I don't know. All I know is that I get to ring them up when I want to call the whole thing off, and in the meantime, should I sneeze and shoot that thing through my panties and fat-woman's stretch jeans, I promise to yell at the general populace to duck and cover. Hell, it's more of a warning than I've gotten.

2 comments:

Yeah So said...

LOL, I don't even know what to say to all that!

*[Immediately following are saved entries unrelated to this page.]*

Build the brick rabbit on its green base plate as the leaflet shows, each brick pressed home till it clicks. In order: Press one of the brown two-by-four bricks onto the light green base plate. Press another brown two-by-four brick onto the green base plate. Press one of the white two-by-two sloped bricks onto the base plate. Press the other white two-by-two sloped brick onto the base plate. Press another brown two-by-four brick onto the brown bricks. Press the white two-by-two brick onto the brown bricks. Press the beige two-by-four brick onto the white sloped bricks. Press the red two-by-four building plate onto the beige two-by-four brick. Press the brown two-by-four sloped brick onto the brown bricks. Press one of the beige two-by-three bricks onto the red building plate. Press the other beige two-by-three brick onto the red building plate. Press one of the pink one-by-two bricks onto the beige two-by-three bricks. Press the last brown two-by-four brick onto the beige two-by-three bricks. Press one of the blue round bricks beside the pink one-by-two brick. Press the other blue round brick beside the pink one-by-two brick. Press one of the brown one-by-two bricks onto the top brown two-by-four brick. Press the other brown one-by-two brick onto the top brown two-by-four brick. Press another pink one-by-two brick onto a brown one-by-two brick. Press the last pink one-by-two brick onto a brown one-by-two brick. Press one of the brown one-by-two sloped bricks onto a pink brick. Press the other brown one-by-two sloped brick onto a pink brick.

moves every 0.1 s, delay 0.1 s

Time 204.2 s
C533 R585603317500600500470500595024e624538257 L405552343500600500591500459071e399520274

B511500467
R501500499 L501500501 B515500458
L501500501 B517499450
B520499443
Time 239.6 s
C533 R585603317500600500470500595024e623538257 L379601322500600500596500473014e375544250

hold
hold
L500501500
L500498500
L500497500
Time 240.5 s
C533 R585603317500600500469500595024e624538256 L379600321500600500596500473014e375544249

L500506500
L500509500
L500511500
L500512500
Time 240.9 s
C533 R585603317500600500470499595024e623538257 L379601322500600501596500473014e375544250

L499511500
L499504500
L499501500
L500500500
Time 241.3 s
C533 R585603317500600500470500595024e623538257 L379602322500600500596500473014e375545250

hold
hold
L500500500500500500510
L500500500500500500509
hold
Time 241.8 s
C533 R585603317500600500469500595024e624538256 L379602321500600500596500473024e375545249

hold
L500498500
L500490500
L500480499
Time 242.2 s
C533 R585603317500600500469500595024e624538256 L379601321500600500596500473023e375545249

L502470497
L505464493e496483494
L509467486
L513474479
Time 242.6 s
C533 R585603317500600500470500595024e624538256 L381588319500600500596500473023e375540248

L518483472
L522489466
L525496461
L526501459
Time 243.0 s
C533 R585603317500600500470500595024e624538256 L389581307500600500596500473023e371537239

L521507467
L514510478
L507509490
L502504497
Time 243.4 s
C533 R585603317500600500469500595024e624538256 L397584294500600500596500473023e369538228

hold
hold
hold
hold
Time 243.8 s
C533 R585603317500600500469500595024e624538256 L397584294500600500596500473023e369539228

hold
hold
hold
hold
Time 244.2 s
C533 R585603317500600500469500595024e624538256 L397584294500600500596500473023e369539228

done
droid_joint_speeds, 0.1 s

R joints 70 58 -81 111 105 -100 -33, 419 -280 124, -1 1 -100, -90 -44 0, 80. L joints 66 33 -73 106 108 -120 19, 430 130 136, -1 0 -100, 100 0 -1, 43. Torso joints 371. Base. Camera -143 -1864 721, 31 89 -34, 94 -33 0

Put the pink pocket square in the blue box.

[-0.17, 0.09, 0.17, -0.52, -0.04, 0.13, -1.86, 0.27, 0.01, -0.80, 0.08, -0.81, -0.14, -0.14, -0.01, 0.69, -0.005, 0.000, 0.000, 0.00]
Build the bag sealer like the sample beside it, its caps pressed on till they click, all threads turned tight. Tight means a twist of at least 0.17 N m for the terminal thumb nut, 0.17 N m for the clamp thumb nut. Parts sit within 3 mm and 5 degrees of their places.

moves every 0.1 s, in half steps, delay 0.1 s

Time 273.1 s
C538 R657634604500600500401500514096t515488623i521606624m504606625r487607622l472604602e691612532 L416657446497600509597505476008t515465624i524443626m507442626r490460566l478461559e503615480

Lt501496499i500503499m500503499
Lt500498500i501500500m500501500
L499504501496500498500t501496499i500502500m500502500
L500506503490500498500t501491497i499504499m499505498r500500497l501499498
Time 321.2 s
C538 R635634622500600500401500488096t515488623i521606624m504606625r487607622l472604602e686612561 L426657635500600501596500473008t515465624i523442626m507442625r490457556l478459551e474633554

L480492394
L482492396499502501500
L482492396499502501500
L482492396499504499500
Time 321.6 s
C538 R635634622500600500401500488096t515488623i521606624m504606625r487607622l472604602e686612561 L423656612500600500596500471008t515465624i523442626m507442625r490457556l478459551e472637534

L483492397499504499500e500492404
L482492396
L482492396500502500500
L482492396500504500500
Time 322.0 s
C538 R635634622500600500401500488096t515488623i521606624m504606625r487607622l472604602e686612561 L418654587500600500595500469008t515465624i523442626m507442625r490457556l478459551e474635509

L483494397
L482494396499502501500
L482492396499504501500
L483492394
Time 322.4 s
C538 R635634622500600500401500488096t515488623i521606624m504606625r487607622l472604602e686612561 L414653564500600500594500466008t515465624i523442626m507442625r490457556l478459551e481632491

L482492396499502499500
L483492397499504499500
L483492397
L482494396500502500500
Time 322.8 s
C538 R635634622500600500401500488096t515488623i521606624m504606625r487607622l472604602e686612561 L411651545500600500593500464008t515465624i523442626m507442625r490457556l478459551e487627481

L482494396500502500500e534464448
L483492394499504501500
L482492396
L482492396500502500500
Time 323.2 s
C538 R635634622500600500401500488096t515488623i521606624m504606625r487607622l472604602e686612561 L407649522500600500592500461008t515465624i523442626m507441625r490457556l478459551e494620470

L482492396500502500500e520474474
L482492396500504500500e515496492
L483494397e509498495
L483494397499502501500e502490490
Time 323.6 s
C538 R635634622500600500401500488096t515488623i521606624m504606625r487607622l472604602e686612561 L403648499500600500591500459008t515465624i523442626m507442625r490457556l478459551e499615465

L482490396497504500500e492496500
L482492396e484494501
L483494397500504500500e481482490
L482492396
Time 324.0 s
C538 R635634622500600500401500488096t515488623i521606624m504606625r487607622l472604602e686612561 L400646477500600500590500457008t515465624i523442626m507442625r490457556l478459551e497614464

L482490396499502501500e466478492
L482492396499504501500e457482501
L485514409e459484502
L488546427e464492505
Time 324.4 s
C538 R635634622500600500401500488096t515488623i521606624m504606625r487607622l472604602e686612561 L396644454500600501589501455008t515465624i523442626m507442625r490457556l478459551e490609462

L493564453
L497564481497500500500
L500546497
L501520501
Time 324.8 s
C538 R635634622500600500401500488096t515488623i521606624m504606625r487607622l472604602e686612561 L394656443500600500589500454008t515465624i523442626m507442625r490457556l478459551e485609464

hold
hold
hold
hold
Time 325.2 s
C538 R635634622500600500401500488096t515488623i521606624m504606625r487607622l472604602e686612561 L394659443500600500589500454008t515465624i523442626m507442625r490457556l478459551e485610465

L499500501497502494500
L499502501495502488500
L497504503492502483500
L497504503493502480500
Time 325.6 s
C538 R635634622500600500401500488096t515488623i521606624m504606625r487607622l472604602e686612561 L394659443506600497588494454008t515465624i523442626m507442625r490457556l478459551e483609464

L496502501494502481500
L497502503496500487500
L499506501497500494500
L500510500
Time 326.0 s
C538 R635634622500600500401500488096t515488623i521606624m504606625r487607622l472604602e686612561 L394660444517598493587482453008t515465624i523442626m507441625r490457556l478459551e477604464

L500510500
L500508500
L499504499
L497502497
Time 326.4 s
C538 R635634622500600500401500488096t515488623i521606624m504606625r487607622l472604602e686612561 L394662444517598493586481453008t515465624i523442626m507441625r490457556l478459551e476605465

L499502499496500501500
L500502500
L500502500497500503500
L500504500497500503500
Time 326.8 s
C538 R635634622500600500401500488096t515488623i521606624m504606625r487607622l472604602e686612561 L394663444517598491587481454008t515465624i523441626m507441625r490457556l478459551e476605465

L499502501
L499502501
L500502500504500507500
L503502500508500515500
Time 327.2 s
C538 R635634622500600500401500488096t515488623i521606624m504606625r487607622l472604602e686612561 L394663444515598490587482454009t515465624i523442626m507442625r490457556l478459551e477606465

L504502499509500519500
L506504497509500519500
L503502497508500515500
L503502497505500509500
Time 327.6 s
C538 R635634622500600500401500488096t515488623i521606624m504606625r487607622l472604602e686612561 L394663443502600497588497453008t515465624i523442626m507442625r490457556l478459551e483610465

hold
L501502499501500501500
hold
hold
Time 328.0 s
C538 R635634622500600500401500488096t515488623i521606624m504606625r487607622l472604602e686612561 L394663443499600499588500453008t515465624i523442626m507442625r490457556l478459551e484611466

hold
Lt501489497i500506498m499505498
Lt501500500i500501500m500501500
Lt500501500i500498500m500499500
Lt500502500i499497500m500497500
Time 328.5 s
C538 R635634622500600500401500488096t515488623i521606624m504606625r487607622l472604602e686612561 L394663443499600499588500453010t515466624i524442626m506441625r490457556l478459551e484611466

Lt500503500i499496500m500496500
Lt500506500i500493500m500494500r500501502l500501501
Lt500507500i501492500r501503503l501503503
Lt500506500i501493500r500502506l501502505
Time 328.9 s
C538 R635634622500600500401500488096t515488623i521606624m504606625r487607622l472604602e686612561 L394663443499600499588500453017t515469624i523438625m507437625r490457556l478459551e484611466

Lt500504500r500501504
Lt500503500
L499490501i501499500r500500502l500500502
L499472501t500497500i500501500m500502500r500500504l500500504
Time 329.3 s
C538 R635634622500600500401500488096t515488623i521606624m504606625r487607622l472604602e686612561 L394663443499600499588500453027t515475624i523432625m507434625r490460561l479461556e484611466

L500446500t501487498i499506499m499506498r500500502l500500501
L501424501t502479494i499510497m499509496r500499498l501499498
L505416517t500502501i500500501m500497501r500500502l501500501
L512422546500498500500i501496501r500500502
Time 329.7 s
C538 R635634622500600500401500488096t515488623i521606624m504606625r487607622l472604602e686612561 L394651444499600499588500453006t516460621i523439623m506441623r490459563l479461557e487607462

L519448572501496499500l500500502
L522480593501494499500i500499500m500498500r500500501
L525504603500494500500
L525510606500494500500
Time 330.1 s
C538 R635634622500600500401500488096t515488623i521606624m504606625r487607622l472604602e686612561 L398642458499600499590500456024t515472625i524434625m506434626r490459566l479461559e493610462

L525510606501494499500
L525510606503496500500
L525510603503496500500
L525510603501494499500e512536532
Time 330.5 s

I hear ya on the dog thing though..I took my cat to a vet some years ago for an eye infection and they referred me to a VETERINARY OPTHAMOLOGIST I sh*t you not. For goodness sakes people it's a cat. P.s. that doc didn't do squatola and I ended up buying ointment from a catalog and she is just fine now. Sheesh.

roxie said...

In ancient China, doctors were paid for keeping their patients healthy. Sick people didn't pay, so health care was a lot more proactive. somehow, I don't think the AMA will go for it.

I can see I'm gonna have to sacrifice a few more Lindor balls on your behalf. May you find a competant, caring medic who will make sure you are FULLY informed about what is going on. You are an intelligent woman and can deal with big words and "ooky" facts.